Slowly she raised her face from her hands. Her face troubled him. She looked as though she were returning from some far-off world, as though she had difficulty in adjusting herself to the world of now and here.

Luke said—rather inadequately:

“I say—you’re—you’re all right, aren’t you?”

It was a minute or two before she answered—as though she still had not quite come back from that far-off world that had held her.
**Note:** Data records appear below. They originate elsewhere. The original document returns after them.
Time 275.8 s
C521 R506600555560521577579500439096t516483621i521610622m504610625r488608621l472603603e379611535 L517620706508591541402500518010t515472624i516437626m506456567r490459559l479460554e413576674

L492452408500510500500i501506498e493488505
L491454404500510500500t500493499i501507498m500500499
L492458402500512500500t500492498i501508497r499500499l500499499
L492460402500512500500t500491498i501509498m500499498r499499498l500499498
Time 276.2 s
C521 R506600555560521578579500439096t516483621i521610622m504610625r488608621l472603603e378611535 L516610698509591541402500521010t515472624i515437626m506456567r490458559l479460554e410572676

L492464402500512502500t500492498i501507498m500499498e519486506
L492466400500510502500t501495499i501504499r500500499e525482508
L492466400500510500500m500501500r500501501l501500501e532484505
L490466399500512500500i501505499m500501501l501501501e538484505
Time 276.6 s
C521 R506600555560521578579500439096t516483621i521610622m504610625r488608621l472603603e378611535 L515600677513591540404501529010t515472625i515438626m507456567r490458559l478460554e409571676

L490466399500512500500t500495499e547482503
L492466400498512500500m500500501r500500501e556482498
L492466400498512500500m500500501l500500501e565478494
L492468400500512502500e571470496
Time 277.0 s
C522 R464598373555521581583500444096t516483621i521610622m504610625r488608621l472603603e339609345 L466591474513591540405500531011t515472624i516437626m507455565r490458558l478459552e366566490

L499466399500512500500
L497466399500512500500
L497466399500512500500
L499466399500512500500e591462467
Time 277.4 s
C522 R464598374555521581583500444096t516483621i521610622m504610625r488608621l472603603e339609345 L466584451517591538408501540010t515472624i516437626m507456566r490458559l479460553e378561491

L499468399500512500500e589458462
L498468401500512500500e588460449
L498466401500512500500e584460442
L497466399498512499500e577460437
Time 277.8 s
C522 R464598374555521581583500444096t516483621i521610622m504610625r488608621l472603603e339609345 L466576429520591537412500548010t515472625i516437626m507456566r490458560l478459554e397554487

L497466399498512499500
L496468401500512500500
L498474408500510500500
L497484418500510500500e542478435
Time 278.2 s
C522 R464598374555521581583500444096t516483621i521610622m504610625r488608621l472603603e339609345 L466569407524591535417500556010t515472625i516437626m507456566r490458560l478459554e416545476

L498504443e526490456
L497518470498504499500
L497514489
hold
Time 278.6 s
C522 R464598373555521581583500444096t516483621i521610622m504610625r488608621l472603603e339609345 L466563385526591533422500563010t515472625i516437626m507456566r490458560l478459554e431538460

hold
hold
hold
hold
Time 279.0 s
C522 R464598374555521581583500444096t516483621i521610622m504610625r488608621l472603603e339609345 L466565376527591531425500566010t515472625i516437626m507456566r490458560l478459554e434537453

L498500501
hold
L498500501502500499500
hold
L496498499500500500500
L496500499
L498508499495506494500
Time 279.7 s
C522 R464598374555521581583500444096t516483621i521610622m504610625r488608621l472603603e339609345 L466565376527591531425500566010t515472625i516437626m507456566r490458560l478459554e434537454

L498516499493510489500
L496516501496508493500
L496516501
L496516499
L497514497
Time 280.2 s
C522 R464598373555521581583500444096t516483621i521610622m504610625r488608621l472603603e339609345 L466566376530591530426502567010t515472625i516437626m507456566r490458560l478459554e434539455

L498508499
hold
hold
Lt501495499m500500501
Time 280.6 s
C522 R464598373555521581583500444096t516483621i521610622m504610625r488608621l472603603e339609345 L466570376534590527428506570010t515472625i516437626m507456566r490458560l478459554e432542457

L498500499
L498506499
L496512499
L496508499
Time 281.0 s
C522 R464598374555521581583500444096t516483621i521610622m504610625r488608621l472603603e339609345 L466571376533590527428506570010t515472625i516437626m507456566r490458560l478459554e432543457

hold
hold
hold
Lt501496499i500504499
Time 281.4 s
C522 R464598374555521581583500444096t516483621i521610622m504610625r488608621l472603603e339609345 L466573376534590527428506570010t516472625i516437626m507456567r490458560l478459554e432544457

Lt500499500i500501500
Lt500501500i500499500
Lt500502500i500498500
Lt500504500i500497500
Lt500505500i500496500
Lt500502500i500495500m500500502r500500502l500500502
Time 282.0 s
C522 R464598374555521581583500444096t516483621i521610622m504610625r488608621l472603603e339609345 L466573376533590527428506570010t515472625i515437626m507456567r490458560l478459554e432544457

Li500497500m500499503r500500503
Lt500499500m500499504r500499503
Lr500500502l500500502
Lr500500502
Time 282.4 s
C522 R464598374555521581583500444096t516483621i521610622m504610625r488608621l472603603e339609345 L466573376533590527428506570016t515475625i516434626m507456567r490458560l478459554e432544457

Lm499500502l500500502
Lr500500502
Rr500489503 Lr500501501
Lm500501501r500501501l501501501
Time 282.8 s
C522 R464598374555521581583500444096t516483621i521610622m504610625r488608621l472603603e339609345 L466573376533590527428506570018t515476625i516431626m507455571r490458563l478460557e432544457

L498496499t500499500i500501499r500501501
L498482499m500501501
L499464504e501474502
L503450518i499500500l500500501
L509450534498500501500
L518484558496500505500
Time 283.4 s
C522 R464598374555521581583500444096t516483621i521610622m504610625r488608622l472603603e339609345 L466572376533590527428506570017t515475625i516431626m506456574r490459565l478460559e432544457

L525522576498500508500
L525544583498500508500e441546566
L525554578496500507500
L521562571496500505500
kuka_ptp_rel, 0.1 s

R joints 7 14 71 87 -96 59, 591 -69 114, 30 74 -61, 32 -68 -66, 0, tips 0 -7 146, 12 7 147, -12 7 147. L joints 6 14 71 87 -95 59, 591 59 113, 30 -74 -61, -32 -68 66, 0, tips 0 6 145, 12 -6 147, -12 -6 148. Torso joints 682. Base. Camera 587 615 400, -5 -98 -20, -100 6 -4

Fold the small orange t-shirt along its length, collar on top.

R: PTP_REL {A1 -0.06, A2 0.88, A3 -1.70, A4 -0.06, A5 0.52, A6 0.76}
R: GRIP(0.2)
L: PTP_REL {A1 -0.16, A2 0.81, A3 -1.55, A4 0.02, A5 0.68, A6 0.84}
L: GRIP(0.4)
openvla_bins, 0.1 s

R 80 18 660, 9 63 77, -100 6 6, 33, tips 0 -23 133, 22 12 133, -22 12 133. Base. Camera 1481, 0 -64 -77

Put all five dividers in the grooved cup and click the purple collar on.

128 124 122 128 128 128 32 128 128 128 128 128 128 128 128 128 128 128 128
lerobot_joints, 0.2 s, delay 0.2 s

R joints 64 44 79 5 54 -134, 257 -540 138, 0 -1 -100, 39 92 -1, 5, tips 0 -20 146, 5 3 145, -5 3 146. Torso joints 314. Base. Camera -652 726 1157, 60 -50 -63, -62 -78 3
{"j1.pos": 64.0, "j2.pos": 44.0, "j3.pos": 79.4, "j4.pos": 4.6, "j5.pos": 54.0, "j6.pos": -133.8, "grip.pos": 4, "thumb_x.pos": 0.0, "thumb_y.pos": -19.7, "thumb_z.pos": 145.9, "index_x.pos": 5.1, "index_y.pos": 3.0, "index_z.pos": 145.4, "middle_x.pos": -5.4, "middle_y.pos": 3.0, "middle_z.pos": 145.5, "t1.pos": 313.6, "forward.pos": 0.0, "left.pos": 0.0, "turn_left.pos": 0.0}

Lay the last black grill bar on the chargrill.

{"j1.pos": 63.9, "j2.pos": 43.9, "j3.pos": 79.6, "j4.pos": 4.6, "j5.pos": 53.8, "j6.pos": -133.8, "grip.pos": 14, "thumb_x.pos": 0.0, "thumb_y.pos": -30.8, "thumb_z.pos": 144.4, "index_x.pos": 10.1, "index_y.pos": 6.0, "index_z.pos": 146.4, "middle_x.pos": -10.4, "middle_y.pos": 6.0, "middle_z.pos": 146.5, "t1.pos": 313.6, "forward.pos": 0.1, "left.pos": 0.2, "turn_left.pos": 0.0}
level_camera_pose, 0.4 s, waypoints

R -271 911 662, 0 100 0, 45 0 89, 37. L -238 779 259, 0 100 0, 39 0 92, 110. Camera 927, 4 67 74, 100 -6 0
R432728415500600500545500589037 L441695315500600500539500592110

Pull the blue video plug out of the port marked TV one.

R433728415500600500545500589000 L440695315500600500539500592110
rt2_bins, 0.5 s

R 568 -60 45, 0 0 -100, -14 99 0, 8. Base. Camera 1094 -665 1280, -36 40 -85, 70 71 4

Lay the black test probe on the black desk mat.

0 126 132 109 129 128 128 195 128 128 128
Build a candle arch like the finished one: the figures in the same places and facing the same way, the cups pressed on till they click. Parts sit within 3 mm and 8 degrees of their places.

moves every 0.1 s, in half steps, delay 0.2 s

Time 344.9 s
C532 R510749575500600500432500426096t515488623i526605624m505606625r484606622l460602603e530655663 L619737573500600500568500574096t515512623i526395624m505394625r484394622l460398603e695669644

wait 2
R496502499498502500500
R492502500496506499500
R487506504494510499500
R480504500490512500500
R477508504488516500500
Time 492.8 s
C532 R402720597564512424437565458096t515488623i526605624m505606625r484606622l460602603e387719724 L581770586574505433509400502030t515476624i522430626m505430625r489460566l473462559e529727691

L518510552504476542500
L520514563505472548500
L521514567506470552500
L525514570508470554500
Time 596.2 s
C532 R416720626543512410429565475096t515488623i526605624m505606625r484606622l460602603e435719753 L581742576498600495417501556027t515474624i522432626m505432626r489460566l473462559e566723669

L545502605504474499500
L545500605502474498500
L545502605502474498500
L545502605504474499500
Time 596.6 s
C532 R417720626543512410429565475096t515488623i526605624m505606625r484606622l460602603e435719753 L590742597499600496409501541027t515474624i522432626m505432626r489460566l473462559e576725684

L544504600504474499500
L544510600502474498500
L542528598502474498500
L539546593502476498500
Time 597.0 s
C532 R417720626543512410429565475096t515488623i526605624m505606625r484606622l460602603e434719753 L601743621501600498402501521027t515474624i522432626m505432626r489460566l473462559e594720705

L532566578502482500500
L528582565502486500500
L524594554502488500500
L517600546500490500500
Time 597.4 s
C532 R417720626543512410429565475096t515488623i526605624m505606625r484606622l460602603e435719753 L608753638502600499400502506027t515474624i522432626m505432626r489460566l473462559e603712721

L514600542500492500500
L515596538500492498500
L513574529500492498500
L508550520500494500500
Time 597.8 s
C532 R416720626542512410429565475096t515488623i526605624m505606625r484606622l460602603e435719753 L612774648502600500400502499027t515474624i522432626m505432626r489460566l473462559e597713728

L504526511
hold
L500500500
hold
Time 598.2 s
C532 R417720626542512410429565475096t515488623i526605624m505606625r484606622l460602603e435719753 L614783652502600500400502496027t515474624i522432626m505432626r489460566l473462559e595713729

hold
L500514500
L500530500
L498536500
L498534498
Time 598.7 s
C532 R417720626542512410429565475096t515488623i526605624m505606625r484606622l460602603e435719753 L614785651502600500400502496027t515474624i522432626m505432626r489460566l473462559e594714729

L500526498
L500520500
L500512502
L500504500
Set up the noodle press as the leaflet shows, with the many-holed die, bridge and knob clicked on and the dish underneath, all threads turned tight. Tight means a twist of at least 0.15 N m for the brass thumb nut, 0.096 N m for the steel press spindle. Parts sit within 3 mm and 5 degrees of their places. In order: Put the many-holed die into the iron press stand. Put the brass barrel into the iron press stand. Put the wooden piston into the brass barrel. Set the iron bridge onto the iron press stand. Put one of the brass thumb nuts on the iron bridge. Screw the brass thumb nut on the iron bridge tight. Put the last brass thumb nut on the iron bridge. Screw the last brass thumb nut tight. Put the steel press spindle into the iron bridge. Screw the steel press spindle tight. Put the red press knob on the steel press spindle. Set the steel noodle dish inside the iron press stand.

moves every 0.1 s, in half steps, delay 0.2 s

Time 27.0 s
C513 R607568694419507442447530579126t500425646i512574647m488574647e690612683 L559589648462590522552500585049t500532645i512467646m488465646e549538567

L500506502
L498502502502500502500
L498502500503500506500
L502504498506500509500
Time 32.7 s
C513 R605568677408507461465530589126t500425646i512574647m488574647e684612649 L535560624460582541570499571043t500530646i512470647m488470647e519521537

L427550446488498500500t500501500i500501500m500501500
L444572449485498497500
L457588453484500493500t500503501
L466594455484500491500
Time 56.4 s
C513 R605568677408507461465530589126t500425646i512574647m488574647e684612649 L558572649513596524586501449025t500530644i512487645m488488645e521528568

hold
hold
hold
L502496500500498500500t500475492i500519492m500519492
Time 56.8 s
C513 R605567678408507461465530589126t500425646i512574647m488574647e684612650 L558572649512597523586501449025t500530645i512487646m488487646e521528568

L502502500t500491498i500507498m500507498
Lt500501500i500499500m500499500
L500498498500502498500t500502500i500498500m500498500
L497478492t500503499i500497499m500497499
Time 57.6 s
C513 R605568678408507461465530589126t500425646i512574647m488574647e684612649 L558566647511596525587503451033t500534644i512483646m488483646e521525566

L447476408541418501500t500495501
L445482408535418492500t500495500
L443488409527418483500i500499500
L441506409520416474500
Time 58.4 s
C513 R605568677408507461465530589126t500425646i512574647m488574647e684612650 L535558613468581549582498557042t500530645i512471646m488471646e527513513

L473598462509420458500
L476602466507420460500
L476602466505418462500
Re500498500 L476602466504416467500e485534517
Luke felt that his words had to travel a long way before they reached her.

Then she said:

“Of course I’m all right. Why shouldn’t I be?”

And now her voice was sharp and almost hostile.

Luke grinned.

“I’m hanged if I know. I got the wind up about you suddenly.”

“Why?”

“Mainly, I think, because of the melodramatic atmosphere in which I’m living at present. It makes me see things out of all proportion. If I lose sight of you for an hour or two I naturally assume that the next thing will be to find your gory corpse in a ditch. It would be in a play or a book.”

“Heroines are never killed,” said Bridget.

“No, but—”

Luke stopped—just in time.

“What were you going to say?”

“Nothing.”

Thank goodness he had just stopped himself in time. One couldn’t very well say to an attractive young woman, “But you’re not the heroine.”